A large fund removing the hurdle that has been there in the past, that is raising a bigger fund that is going to be oversubscribed, to me the justification for removing that hurdle is not LP-favorable. It’s something that is signaling either what your expected returns are going to be going forward or you just want more economics if returns aren’t as good as you expect them to be. Both are a concern.
You’re seeing some public pensions just in principle refuse to commit to those types of funds. For us, that would be very, very low probability to get there.
What is the biggest source of frustration for you at the moment?
CS: Fund to fund sales. GPs are using current funds to buy a stake in a company held by a prior fund. It is being marketed as ‘business as usual,’ and in some cases I can understand why it is the case, but there are still potential conflicts and risks around it that I don’t love.
The general thesis is: ‘We have inbound interest in the company from a number of other entities, we don’t really want to sell all of it yet; the company could use some additional capital’ – so it’s quite common in a growth situation – ‘we have very strong visibility into revenue for the next year or maybe even longer, and so as the biggest private equity fund in this company to date and having been in it for 4 or 5 years now, we know it really well.’ There may be a third party who is putting a bigger chunk in, the prior fund is taking their position out and then the subsequent fund is buying in at the new mark.
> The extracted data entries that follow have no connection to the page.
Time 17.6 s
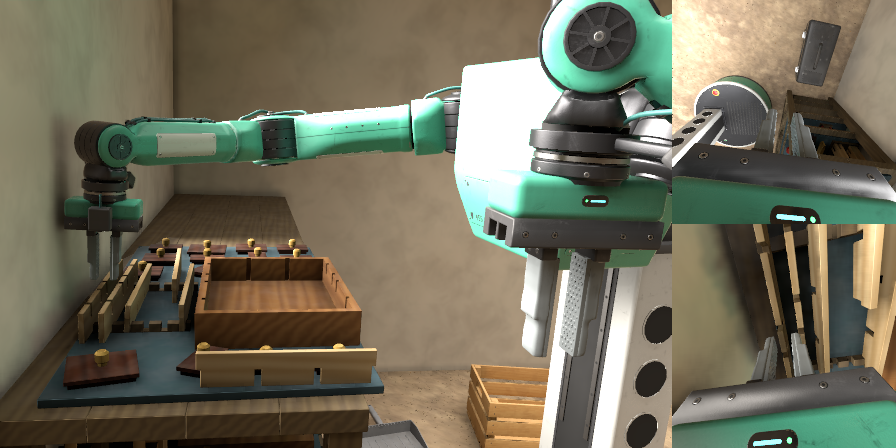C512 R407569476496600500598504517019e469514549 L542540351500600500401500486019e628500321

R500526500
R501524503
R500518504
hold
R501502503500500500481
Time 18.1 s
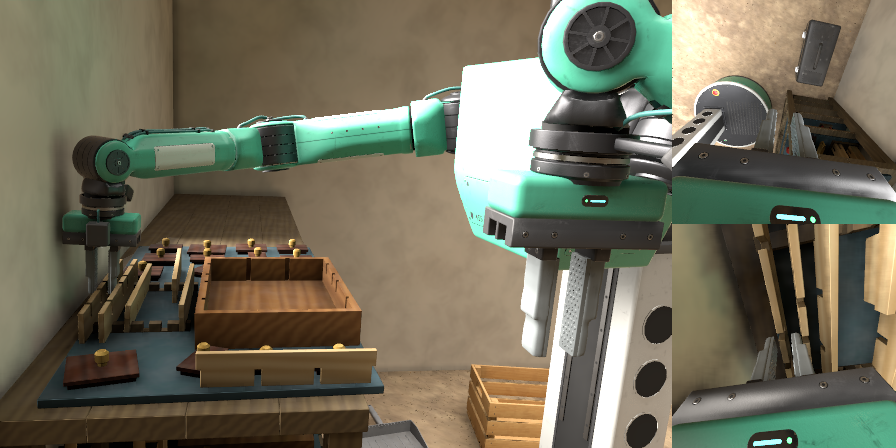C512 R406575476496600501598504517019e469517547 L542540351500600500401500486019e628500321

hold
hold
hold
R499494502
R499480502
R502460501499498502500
That seems to be happening quite a bit.
We have voted against it and that doesn’t make us a popular member of the LPAC to have to do that, but I think that’s our duty, to really challenge and question some of these things
I understand the reasons why – you have a lot of capital being put to work and so private equity’s increasingly buying from private equity, there is the third-party fund setting the valuation so there’s not one fund technically setting the valuation and buying from the other one, but there still is conflicts of interest in the model. You essentially have liquidity going from one fund to the next. We’ve voted against it in a couple of instances and we’ve approved it in a couple of instances.
What’s the main area of concern?
CS: Carry. In the prior fund the general partner could be realizing carry, so in those situations we’ve said ‘you’ve got to roll that carry or escrow it or reinvest it’ or something, otherwise it’s kind of a free option. We have voted against it and that doesn’t make us a popular member of the LPAC to have to do that, but I think that’s our duty, to really challenge and question some of these things. Hopefully they all work out great because we’re still invested in them, but I think there are some issues that can occur.
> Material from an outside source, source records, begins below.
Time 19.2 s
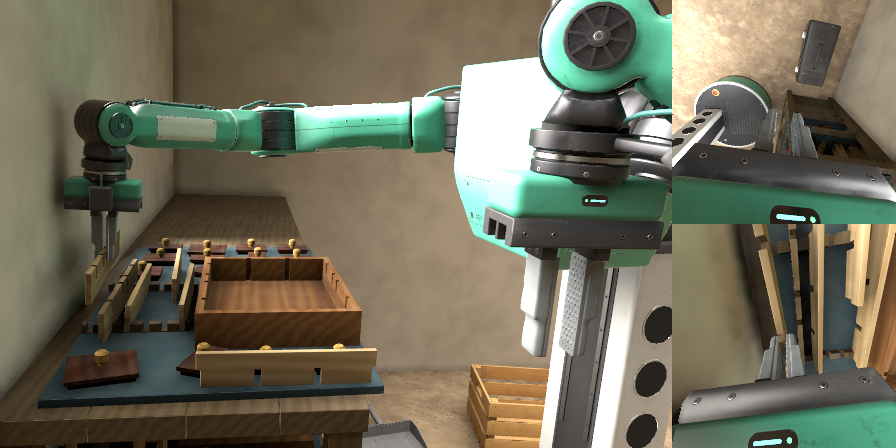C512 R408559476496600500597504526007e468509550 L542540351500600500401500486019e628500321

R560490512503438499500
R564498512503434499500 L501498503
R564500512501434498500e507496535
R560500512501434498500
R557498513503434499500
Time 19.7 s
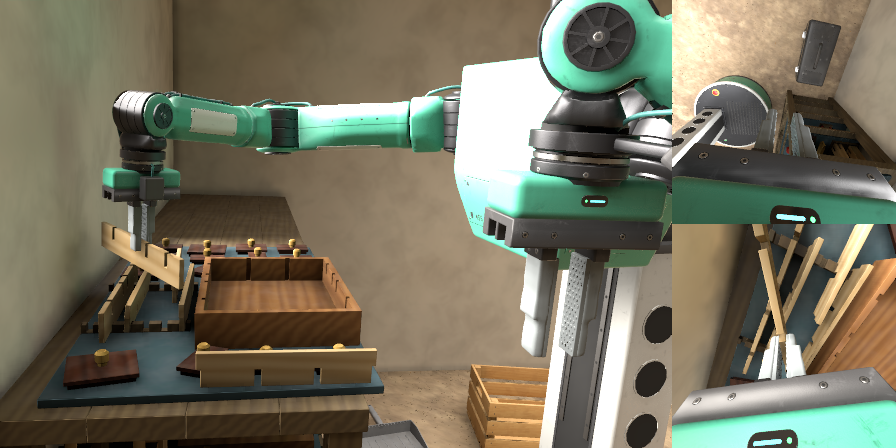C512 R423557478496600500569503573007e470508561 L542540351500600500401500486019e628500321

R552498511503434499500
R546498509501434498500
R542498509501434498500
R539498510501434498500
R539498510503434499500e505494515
Do you have the freedom to invest in funds with non-traditional terms?
CS: We would consider them. There would be an educational process internally and it would still have to go through our formal recommendation process which, as a government entity, is very robust. If we think it’s the correct structure and the correct manager for those assets, we would certainly consider a perpetual vehicle, and we have, because I think it actually removes some issues. There’s no transaction fees coming or going, there’s no issue around valuation or who’s getting liquidity or who’s not. It’s just good assets that you can hold a long time. Warren Buffett says ‘My favorite holding period is forever,’ and he’s done a pretty good job, so maybe we should take cues from what he has done and see if we can replicate something similar in PE.
Christopher Schelling is director, private equity at the $28.6 billion Texas Municipal Retirement System.